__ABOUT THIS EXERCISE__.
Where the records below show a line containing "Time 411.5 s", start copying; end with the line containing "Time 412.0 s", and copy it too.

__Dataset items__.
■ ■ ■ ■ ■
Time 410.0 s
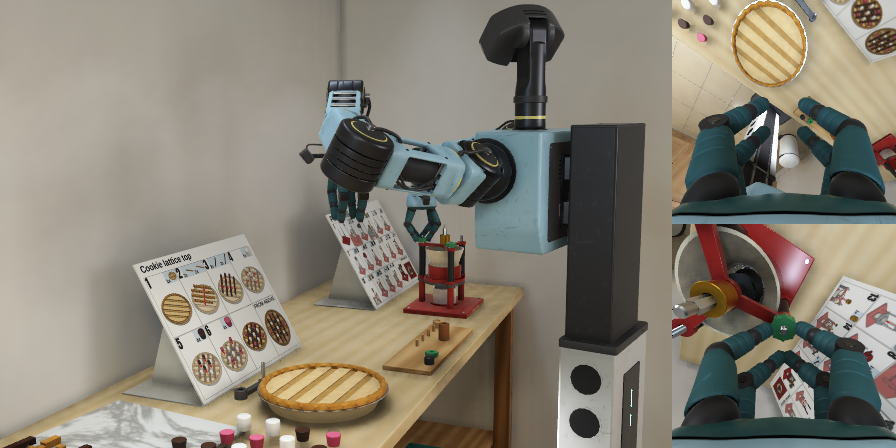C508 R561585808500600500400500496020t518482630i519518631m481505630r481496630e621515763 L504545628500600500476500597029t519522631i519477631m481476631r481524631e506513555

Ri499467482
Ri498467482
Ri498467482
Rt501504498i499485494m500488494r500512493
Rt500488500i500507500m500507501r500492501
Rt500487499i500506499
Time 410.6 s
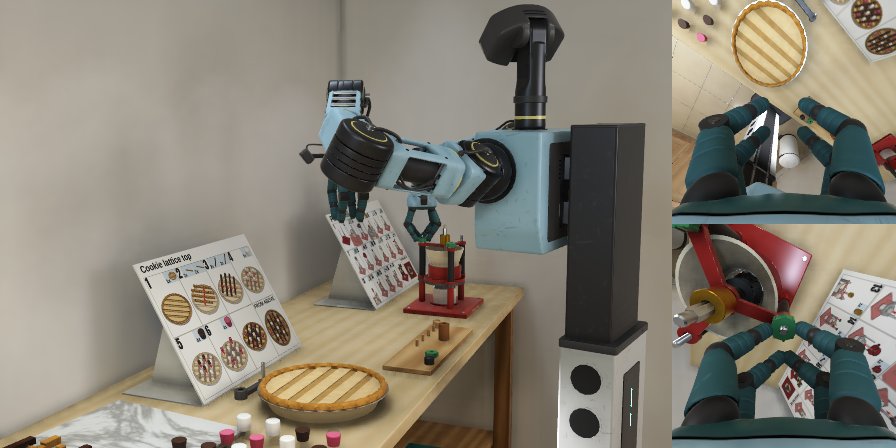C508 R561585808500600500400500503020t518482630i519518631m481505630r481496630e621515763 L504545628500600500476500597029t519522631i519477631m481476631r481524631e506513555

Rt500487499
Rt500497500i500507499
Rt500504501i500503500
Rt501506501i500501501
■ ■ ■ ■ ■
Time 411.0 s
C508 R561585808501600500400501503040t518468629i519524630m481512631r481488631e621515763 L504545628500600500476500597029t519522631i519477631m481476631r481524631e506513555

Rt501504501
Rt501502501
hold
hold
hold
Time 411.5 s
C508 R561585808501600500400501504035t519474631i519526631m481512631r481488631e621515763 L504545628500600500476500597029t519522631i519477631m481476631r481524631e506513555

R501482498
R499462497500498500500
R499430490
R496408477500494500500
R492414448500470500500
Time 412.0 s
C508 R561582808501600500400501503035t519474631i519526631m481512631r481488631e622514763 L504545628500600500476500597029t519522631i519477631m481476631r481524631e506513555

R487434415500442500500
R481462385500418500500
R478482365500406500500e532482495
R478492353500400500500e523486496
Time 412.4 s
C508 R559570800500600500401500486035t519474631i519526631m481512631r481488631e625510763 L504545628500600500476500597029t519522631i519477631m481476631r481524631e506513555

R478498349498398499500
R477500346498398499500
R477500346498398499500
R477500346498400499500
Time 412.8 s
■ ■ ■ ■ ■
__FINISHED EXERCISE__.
Time 411.5 s
C508 R561585808501600500400501504035t519474631i519526631m481512631r481488631e621515763 L504545628500600500476500597029t519522631i519477631m481476631r481524631e506513555

R501482498
R499462497500498500500
R499430490
R496408477500494500500
R492414448500470500500
Time 412.0 s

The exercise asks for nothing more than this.